Stochastic Interpolant Transports

Updated 31 December 2025

Stochastic interpolant transports are a framework that builds continuous-time stochastic processes to bridge prescribed source and target distributions.
They employ parameterized drift and diffusion, using regression and score matching to efficiently simulate and learn complex distribution transitions.
The approach offers strong regularity and contractivity, extends to manifold and discrete settings, and unifies deterministic flows with diffusion models.

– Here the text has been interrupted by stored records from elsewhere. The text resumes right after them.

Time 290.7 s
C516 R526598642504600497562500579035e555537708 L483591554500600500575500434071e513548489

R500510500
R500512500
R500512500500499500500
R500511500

Stochastic interpolant transports, also known as stochastic interpolant flows or random bridges, are a class of mathematical and algorithmic frameworks for constructing continuous-time stochastic processes that interpolate between prescribed source and target probability distributions, typically over a finite time interval. These transports generalize classical deterministic transport and modern generative modeling techniques, including normalizing flows, diffusion models, and Schrödinger bridges, providing a unifying perspective for deterministic and stochastic dynamical systems linking arbitrary distributions (Goria et al., 16 Dec 2025, Albergo et al., 2023, Ma et al., 2024).

1. Mathematical Foundations of Stochastic Interpolant Transports

Stochastic interpolant transports are defined by specifying a stochastic process $(X_t)_{t\in[0,1]}$ such that $X_0 \sim \mu_0$ and $X_1 \sim \mu_1$ for given source and target measures. The core construction begins by introducing a family of time-indexed random variables built from a coupling (independent or data-dependent) of $x_0 \sim \mu_0$ and $x_1\sim\mu_1$ , possibly together with auxiliary latent variables (Albergo et al., 2023, Albergo et al., 2023).

A canonical example is the linear stochastic interpolant,

$I_t = \alpha(t)\,x_0 + \beta(t)\,x_1 + \gamma(t)z,$

where $z \sim N(0,I_d)$ is independent noise and $\alpha, \beta, \gamma$ are schedule functions satisfying boundary conditions (e.g., $\alpha(0)=1$ , $\beta(0)=0$ , $\gamma(0)=0$ , etc.) (Albergo et al., 2023).

The law of $X_t$ is a time-marginal interpolation between $\mu_0$ and $\mu_1$ with explicit density evolution analytically available in the case of Gaussian couplings and certain schedule choices (Goria et al., 16 Dec 2025, George et al., 1 Feb 2025). Unlike optimal transport which relies on deterministic maps, stochastic interpolants construct bridges—non-Markovian or Markovian stochastic processes conditioned to hit prescribed marginals at endpoints.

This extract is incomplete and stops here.